With the kind permission of FAO, we reproduce the text of the FAO FAQs, and have added our own set of FAQs relating more specifically to issues of particular interest to IRRI and breeders who obtain plant genetic resources for food and agriculture from IRRI.
FAO’s Frequently Asked Questions
The following are additional FAQs covering the implications of the International Treaty for accessing germplasm from IRRI. The questions have been compiled based on real enquiries, and the answers have been prepared in consultation with Bioversity International and other members of the System-wide Genetic Resources Programme:
What are "plant genetic resources for food and agriculture"?
The Treaty defines them as "any genetic material of plant origin of actual or potential value for food and agriculture".
What are the Treaty's objectives?
Its objectives are the conservation and sustainable use of plant genetic resources for food and agriculture and the fair and equitable sharing of benefits derived from their use, in harmony with the Convention on Biological Diversity, for sustainable agriculture and food security.
What is the Multilateral System for Access and Benefit-Sharing?
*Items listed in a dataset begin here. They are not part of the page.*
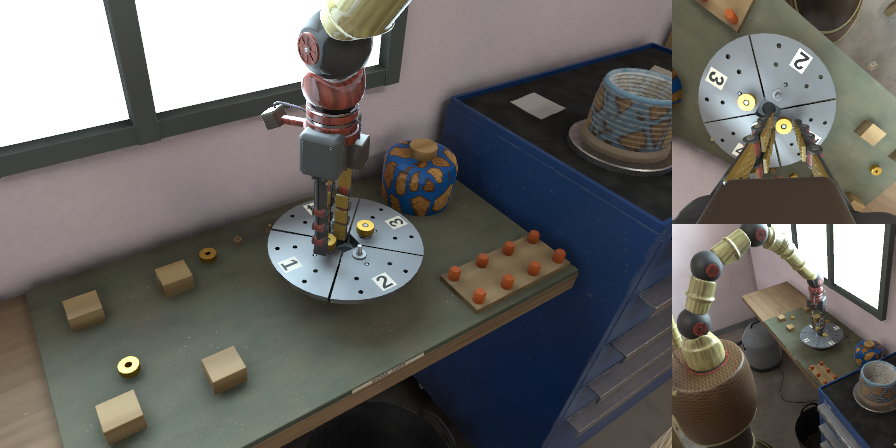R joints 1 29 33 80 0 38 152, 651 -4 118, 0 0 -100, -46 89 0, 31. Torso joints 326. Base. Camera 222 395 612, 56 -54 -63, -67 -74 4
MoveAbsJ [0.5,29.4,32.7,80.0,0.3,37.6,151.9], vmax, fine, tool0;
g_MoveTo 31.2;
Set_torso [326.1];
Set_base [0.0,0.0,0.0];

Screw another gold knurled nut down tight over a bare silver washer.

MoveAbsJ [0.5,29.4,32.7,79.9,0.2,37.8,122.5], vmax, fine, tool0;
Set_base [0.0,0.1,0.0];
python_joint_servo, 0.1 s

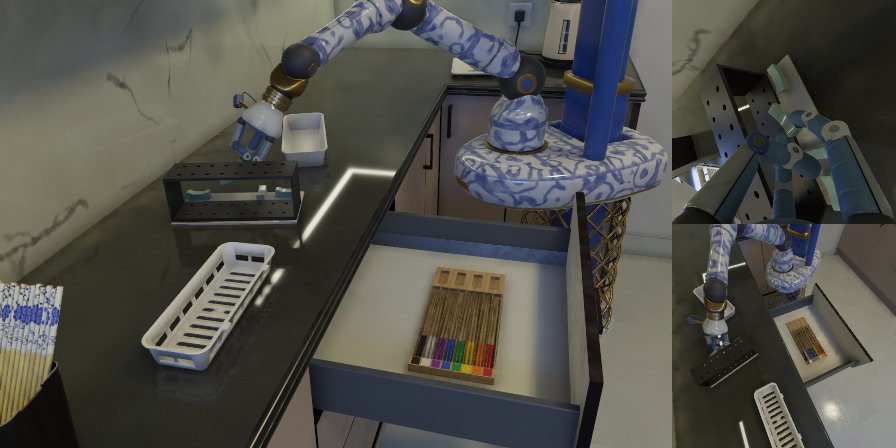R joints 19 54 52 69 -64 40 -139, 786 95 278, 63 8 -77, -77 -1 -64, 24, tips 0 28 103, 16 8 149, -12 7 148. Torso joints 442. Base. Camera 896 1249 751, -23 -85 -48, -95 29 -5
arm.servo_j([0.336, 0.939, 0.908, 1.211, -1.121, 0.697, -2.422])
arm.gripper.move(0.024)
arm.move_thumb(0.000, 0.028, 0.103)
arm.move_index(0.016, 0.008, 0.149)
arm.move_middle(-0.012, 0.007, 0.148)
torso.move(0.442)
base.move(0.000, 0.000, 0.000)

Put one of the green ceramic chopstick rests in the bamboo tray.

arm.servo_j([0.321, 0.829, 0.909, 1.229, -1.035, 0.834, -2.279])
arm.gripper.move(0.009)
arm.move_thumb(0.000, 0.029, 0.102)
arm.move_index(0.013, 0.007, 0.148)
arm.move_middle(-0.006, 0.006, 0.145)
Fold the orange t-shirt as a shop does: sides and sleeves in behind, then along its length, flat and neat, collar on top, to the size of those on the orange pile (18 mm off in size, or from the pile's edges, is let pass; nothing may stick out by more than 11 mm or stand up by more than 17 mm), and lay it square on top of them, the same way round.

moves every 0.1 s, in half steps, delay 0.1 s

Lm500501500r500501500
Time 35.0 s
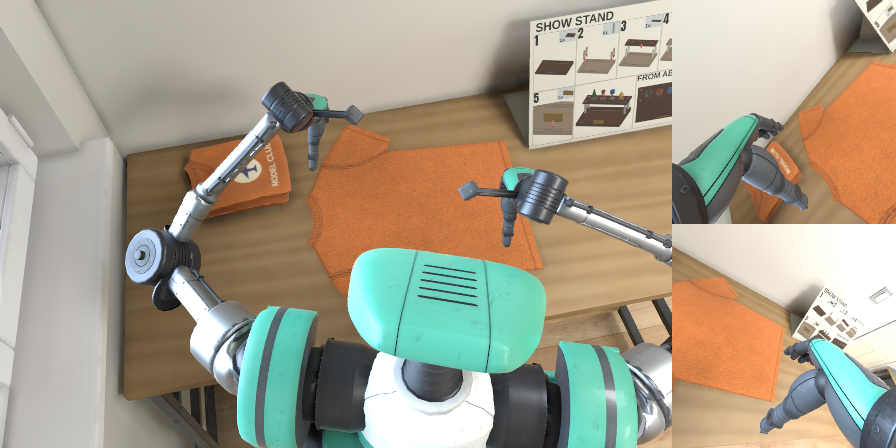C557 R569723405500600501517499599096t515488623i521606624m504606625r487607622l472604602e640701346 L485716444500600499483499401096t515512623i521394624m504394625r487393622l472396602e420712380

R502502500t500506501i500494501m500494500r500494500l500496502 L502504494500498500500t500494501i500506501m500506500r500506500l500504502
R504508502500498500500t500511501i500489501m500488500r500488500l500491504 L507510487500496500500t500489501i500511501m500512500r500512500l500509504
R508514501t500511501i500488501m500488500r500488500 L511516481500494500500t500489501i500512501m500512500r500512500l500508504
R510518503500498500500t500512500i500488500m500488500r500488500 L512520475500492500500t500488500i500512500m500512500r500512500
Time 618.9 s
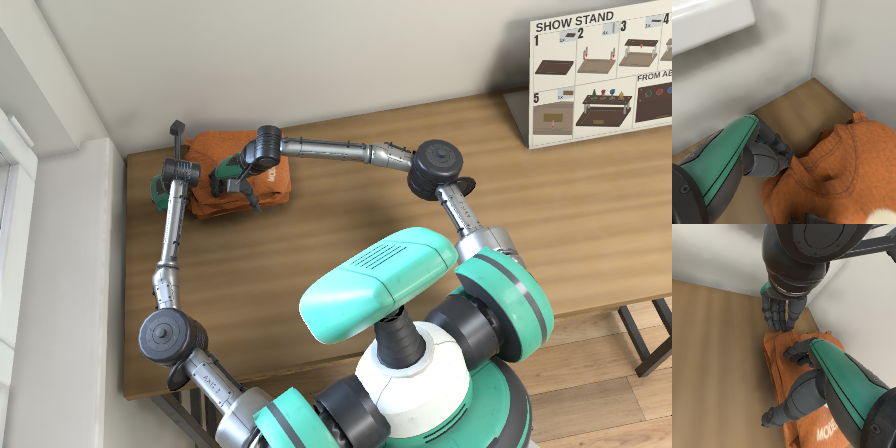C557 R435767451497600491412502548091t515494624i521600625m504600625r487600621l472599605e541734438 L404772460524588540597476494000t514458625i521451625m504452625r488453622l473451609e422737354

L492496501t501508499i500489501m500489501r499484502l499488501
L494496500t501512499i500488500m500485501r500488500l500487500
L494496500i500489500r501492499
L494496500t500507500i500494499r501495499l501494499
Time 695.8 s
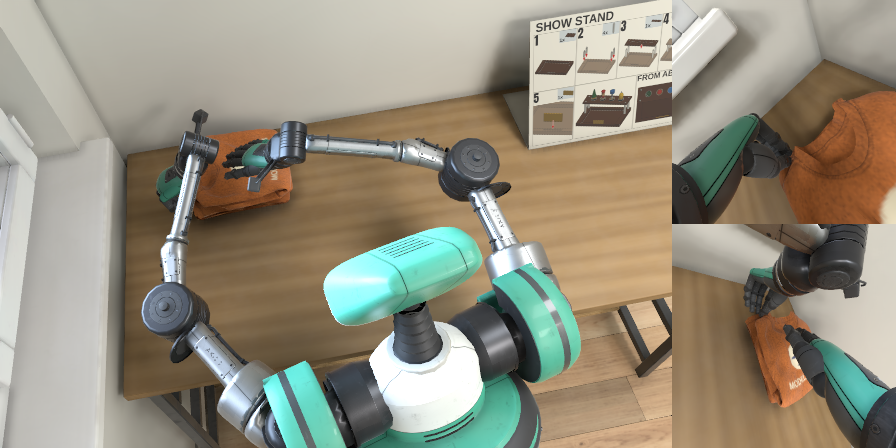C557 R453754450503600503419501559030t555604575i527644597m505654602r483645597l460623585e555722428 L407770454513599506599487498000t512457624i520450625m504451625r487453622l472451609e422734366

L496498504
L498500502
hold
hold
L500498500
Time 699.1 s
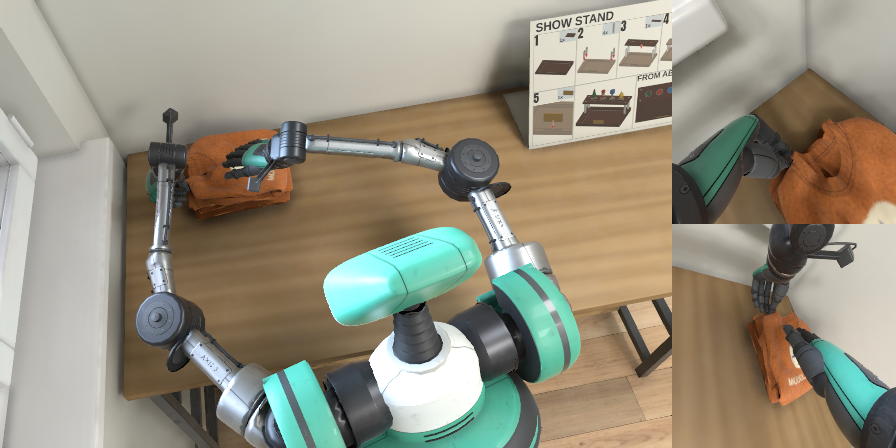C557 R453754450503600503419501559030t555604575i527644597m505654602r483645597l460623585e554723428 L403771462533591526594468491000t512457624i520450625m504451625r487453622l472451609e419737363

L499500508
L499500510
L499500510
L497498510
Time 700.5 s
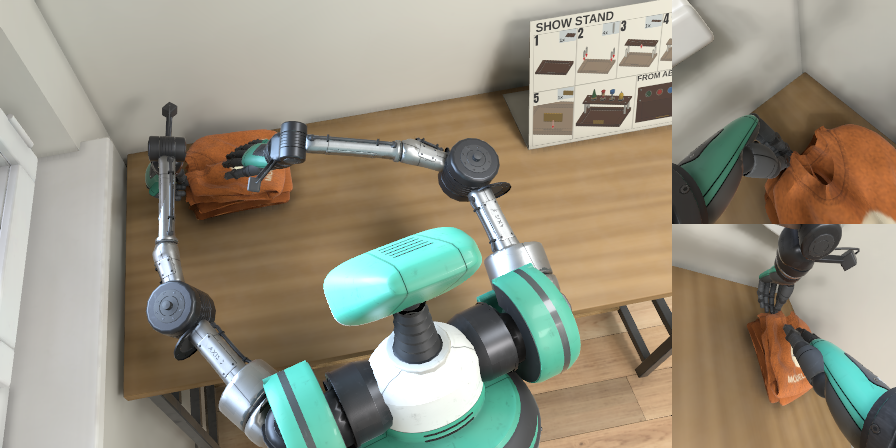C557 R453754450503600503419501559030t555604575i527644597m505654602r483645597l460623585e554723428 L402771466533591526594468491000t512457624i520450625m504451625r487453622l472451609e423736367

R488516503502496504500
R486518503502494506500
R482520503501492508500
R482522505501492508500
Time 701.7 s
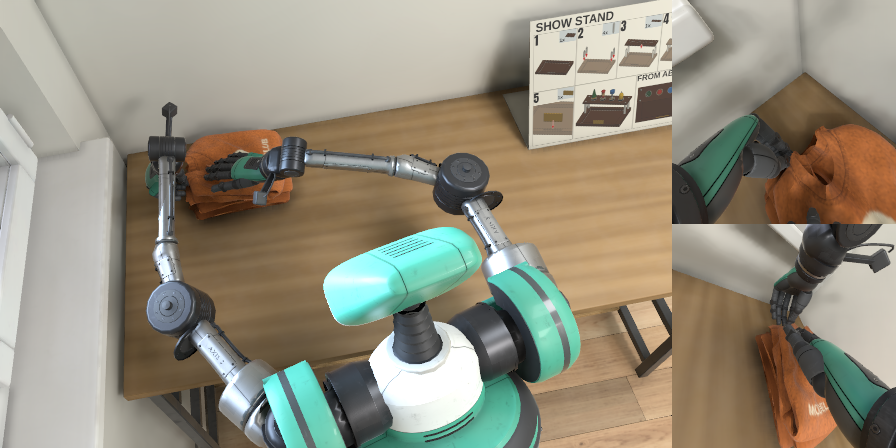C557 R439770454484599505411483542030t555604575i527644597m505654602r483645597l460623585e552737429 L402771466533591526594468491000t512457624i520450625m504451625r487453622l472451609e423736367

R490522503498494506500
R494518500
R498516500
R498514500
Through the Treaty, countries agree to establish an efficient, effective and transparent Multilateral System to facilitate access to plant genetic resources for food and agriculture, and to share the benefits in a fair and equitable way. The Multilateral System applies to over 64 major crops and forages. The Governing Body of the Treaty, which will be composed of the countries that have ratified it, will set out the conditions for access and benefit-sharing in a "Material Transfer Agreement".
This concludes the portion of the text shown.